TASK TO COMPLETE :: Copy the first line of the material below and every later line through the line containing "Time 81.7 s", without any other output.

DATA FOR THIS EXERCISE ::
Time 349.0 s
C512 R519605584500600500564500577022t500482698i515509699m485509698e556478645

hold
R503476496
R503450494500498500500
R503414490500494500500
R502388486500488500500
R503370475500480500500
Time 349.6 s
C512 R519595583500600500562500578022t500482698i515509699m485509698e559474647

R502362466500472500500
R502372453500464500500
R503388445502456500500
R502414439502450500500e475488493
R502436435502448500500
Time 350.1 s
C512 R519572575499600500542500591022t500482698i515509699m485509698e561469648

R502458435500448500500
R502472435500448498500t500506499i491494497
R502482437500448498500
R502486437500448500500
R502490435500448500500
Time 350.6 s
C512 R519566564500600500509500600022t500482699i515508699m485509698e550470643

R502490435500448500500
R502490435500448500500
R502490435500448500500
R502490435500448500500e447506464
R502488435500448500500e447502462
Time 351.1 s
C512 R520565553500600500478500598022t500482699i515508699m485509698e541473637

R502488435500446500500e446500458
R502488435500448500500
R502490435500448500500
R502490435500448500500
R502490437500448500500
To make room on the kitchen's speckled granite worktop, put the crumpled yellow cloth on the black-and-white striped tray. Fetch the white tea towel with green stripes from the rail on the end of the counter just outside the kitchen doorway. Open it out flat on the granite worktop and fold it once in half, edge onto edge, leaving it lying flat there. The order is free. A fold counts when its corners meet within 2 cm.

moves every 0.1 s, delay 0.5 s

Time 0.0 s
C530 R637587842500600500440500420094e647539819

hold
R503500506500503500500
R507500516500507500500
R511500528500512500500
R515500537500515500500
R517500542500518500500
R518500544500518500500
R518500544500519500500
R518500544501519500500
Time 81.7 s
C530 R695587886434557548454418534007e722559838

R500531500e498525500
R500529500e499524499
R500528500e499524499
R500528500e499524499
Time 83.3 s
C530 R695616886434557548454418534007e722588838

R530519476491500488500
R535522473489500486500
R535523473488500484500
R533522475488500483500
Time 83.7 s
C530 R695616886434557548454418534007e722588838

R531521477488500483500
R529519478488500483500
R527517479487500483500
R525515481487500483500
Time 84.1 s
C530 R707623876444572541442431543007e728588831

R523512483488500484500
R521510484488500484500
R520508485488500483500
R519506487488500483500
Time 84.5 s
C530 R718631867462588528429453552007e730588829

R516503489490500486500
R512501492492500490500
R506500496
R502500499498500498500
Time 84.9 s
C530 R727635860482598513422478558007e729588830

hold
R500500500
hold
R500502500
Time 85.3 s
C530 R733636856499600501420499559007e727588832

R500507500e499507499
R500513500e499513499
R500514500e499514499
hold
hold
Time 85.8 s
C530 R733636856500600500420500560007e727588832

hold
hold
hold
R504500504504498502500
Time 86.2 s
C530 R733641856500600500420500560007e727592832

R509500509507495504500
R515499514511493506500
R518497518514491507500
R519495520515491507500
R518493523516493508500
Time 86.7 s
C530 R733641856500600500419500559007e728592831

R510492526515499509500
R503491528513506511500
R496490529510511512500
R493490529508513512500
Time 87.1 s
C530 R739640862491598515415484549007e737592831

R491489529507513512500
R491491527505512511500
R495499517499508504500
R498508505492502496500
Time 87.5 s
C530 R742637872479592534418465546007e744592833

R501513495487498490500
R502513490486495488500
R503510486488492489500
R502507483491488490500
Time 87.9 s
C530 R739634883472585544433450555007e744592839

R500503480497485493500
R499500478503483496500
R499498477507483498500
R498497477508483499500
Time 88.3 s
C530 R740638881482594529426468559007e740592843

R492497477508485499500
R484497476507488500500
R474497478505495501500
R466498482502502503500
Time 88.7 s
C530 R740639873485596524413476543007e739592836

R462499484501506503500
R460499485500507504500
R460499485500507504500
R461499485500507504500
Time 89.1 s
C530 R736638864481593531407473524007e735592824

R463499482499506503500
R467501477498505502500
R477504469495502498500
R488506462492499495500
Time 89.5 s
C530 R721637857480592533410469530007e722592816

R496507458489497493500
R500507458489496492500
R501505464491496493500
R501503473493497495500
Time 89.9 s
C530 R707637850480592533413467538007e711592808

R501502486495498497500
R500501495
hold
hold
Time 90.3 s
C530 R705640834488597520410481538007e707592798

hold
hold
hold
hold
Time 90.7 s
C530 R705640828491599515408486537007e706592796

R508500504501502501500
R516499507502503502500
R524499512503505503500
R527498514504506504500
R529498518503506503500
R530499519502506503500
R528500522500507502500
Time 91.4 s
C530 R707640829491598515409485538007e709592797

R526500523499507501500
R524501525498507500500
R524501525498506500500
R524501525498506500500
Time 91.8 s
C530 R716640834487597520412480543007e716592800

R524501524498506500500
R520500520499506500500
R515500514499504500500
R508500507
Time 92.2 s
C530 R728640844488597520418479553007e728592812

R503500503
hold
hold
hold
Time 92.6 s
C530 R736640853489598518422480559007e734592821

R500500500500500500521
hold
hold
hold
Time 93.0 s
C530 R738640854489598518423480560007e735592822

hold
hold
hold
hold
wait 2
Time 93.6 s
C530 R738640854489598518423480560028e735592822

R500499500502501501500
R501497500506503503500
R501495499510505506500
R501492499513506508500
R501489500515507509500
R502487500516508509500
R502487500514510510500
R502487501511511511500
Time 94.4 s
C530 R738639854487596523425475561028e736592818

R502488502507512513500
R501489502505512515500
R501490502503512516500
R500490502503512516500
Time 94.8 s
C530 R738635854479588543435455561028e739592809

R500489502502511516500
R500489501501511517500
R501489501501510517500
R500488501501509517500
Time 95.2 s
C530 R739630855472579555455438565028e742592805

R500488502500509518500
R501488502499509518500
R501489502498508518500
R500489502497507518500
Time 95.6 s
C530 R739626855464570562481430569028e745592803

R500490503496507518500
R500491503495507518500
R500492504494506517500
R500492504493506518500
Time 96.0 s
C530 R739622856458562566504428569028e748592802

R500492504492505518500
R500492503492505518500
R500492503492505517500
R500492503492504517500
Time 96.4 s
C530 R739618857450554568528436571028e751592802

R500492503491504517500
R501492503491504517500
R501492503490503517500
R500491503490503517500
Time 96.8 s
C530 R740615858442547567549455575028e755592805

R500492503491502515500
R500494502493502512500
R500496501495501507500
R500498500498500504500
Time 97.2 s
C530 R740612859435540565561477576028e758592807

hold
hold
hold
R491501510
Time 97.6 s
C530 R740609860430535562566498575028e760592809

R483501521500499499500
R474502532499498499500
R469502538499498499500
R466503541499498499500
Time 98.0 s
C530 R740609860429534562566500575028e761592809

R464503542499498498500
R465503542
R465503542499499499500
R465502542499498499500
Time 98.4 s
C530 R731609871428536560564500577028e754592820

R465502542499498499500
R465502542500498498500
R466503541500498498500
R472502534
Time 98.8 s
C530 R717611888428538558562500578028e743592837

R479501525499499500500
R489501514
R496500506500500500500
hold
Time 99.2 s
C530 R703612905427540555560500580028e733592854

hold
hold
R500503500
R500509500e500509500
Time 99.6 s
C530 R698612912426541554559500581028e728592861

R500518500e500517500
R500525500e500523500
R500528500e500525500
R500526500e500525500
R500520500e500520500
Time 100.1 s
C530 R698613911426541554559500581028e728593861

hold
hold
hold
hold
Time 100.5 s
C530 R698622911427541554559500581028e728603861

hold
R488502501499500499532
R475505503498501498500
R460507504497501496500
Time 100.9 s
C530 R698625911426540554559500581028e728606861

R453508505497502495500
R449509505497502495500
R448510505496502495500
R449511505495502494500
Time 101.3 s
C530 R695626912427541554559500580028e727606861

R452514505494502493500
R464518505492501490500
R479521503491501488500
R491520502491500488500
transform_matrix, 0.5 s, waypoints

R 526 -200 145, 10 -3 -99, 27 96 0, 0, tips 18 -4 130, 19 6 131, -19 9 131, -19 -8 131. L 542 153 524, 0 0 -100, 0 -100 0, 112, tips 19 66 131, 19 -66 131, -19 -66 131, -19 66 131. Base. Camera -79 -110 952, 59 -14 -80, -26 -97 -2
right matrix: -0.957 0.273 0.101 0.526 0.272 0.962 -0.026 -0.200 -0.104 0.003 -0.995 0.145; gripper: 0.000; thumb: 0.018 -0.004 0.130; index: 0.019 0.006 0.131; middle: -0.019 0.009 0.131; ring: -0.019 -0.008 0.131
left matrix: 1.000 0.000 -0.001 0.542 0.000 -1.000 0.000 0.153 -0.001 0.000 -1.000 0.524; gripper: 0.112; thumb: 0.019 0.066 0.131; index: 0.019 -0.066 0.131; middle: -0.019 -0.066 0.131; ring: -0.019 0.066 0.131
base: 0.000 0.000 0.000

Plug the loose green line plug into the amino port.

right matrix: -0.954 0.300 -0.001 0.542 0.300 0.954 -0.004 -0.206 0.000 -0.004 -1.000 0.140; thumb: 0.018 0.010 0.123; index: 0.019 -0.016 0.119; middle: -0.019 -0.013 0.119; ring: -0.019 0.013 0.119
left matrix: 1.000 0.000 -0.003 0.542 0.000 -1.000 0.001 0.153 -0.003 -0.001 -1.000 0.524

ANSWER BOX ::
Time 349.0 s
C512 R519605584500600500564500577022t500482698i515509699m485509698e556478645

hold
R503476496
R503450494500498500500
R503414490500494500500
R502388486500488500500
R503370475500480500500
Time 349.6 s
C512 R519595583500600500562500578022t500482698i515509699m485509698e559474647

R502362466500472500500
R502372453500464500500
R503388445502456500500
R502414439502450500500e475488493
R502436435502448500500
Time 350.1 s
C512 R519572575499600500542500591022t500482698i515509699m485509698e561469648

R502458435500448500500
R502472435500448498500t500506499i491494497
R502482437500448498500
R502486437500448500500
R502490435500448500500
Time 350.6 s
C512 R519566564500600500509500600022t500482699i515508699m485509698e550470643

R502490435500448500500
R502490435500448500500
R502490435500448500500
R502490435500448500500e447506464
R502488435500448500500e447502462
Time 351.1 s
C512 R520565553500600500478500598022t500482699i515508699m485509698e541473637

R502488435500446500500e446500458
R502488435500448500500
R502490435500448500500
R502490435500448500500
R502490437500448500500
To make room on the kitchen's speckled granite worktop, put the crumpled yellow cloth on the black-and-white striped tray. Fetch the white tea towel with green stripes from the rail on the end of the counter just outside the kitchen doorway. Open it out flat on the granite worktop and fold it once in half, edge onto edge, leaving it lying flat there. The order is free. A fold counts when its corners meet within 2 cm.

moves every 0.1 s, delay 0.5 s

Time 0.0 s
C530 R637587842500600500440500420094e647539819

hold
R503500506500503500500
R507500516500507500500
R511500528500512500500
R515500537500515500500
R517500542500518500500
R518500544500518500500
R518500544500519500500
R518500544501519500500
Time 81.7 s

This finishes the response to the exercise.